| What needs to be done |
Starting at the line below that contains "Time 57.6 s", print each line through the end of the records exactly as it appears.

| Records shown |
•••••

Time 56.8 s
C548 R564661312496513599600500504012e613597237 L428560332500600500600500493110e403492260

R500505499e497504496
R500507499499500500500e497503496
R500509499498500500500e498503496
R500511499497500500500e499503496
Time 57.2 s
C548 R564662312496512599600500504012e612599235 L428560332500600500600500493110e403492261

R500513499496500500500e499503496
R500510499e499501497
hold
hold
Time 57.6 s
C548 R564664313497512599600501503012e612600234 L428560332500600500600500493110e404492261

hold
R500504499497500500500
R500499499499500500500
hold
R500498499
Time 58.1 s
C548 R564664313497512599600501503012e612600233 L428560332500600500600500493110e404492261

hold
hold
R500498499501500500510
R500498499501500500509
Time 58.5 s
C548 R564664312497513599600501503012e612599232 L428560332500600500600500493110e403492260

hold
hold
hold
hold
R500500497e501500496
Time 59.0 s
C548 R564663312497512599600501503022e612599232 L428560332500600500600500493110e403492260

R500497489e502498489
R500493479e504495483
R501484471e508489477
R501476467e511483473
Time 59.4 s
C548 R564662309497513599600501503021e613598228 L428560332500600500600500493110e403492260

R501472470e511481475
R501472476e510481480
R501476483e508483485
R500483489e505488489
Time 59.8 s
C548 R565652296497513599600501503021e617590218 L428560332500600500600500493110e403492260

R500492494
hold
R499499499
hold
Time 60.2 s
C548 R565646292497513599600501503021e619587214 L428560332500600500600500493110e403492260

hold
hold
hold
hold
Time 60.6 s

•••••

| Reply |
Time 57.6 s
C548 R564664313497512599600501503012e612600234 L428560332500600500600500493110e404492261

hold
R500504499497500500500
R500499499499500500500
hold
R500498499
Time 58.1 s
C548 R564664313497512599600501503012e612600233 L428560332500600500600500493110e404492261

hold
hold
R500498499501500500510
R500498499501500500509
Time 58.5 s
C548 R564664312497513599600501503012e612599232 L428560332500600500600500493110e403492260

hold
hold
hold
hold
R500500497e501500496
Time 59.0 s
C548 R564663312497512599600501503022e612599232 L428560332500600500600500493110e403492260

R500497489e502498489
R500493479e504495483
R501484471e508489477
R501476467e511483473
Time 59.4 s
C548 R564662309497513599600501503021e613598228 L428560332500600500600500493110e403492260

R501472470e511481475
R501472476e510481480
R501476483e508483485
R500483489e505488489
Time 59.8 s
C548 R565652296497513599600501503021e617590218 L428560332500600500600500493110e403492260

R500492494
hold
R499499499
hold
Time 60.2 s
C548 R565646292497513599600501503021e619587214 L428560332500600500600500493110e403492260

hold
hold
hold
hold
Time 60.6 s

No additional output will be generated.